私の使命は、お嬢様を王太子妃にすることですので!

八星 こはく

第1話 お嬢様との出会い

「……は? えっ? 嘘、でしょ……?」


 数時間ぶりに家へ帰ったら、家が荒らされていた。

 強盗でも入ったかのような惨状だが、それは違う。なぜなら年季の入ったテーブルの上に、汚い文字で書かれた手紙がおいてあったから。


『ごめんなさい、シルヴィア。私、真実の愛に出逢っちゃったの』


 手紙を放り出し、部屋の最奥にある棚を開ける。

 最悪な予想通り、そこに入っていたお金は全部なくなっていた。慌てて自室へ行き、母に隠れてこっそりとお小遣いをためていた箱をベッド下から取り出す。


 その中も、空っぽだった。


「あのっ……! クソババア……っ!」


 シルヴィアが少女らしからぬ暴言を吐くのも当然であった。

 なぜなら今日は彼女の記念すべき10回目の誕生日であり、にも関わらず、母親に頼まれて近所の店の仕事を手伝いに出かけていたのだから。
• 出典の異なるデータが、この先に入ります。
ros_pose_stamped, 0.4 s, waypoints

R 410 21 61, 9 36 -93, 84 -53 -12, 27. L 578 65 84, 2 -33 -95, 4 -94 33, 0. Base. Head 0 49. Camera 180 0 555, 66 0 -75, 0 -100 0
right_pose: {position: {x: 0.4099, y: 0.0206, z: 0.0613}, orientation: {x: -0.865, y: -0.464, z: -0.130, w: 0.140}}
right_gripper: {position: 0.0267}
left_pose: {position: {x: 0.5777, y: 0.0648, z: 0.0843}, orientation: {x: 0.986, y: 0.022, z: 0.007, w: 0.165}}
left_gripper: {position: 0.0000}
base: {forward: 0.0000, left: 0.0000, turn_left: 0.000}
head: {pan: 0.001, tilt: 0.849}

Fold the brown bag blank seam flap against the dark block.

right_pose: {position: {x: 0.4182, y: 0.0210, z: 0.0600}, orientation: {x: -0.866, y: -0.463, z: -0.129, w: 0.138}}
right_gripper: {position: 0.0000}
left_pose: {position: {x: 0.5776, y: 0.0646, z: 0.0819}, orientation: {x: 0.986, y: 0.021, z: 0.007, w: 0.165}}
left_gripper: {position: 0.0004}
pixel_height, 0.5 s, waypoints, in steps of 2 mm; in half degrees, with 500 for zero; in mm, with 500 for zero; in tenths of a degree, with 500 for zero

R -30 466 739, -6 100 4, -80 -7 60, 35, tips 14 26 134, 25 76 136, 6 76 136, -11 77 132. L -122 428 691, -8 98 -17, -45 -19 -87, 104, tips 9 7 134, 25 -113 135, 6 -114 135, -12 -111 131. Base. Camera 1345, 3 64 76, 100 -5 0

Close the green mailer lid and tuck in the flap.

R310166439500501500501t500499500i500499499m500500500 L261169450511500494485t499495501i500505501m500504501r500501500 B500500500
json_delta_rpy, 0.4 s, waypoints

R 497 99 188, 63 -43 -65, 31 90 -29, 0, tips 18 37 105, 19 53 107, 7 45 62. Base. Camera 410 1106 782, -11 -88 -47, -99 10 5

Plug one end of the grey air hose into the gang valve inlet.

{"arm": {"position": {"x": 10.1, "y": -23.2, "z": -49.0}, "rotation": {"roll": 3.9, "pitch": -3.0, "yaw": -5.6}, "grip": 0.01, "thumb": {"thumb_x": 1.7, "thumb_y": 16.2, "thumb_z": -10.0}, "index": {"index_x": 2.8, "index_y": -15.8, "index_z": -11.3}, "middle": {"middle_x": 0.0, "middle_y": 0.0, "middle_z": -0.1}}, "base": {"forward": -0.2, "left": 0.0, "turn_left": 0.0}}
 もしかして誕生日パーティーの用意をしてくれているかも……などという淡い期待を抱いたシルヴィアが馬鹿だったのだ。


 色情魔。色狂い。男好き。


 母は、そんな言葉が似合ってしまう人だ。本人いわく『人よりちょっと運命の相手が多いだけ』らしいけれど。
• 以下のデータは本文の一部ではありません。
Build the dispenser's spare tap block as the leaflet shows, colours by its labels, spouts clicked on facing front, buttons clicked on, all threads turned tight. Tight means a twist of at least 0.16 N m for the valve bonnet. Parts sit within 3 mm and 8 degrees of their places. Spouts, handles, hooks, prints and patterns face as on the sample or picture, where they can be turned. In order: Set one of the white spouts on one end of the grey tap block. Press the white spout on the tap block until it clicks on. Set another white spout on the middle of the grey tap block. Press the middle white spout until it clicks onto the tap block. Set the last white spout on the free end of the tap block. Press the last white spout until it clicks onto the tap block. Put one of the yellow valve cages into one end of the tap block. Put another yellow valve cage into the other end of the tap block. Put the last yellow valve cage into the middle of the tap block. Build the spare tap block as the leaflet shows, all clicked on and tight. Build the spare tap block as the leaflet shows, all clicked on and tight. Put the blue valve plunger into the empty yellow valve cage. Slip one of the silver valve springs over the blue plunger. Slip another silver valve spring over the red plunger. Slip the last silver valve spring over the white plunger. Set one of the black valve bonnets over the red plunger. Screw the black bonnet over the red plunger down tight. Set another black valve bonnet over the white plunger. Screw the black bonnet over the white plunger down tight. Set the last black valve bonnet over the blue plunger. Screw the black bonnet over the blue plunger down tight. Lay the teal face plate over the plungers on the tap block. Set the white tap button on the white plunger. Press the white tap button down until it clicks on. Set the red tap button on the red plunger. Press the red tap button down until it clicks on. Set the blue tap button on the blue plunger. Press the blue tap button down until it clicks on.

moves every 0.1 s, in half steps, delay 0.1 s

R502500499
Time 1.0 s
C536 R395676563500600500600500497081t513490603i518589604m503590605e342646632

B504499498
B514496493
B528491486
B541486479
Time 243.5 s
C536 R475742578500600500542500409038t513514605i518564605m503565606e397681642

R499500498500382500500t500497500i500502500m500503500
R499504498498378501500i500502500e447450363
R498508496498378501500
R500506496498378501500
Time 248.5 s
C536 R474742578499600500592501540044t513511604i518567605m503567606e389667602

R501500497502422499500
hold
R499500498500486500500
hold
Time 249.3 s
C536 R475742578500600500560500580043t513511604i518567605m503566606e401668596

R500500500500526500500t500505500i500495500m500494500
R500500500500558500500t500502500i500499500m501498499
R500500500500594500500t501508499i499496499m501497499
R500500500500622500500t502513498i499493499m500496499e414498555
「……ていうか、本当に出ていっちゃったの? 私を残して、お金も全部持って……?」


 今まで、無断で何日も家を空けることはよくあった。けれど手紙を残して、金を全部持って出かけたのは初めてだ。


 そして、最悪なことは重なる。

 明日はこのぼろい家の、家賃の支払い期限日なのであった。





 大家に土下座をしたら、1ヶ月だけ家賃を待ってもらえることになった。

 けれど1ヶ月後に家賃を払える目途なんてないし、そもそもこのままでは、1ヶ月後をむかえられるかどうかも怪しい。


「……お腹、空いた」


 家を出てきたのは、空腹が限界を突破したからだ。

 3日もなにも食べなかったのは生まれて初めてかもしれない。


 一歩前へ進むたびに、通行人が逃げるように去っていく。自分では分からないけれど、かなり酷い見た目と匂いをしているに違いない。


 残飯……なんて、都合よく落ちてないわよね。


 今なら、多少鳥の糞が混ざっていても食べてしまいそうなほど飢えている。シルヴィアは溜息を吐いて、市場に並ぶ店を眺めた。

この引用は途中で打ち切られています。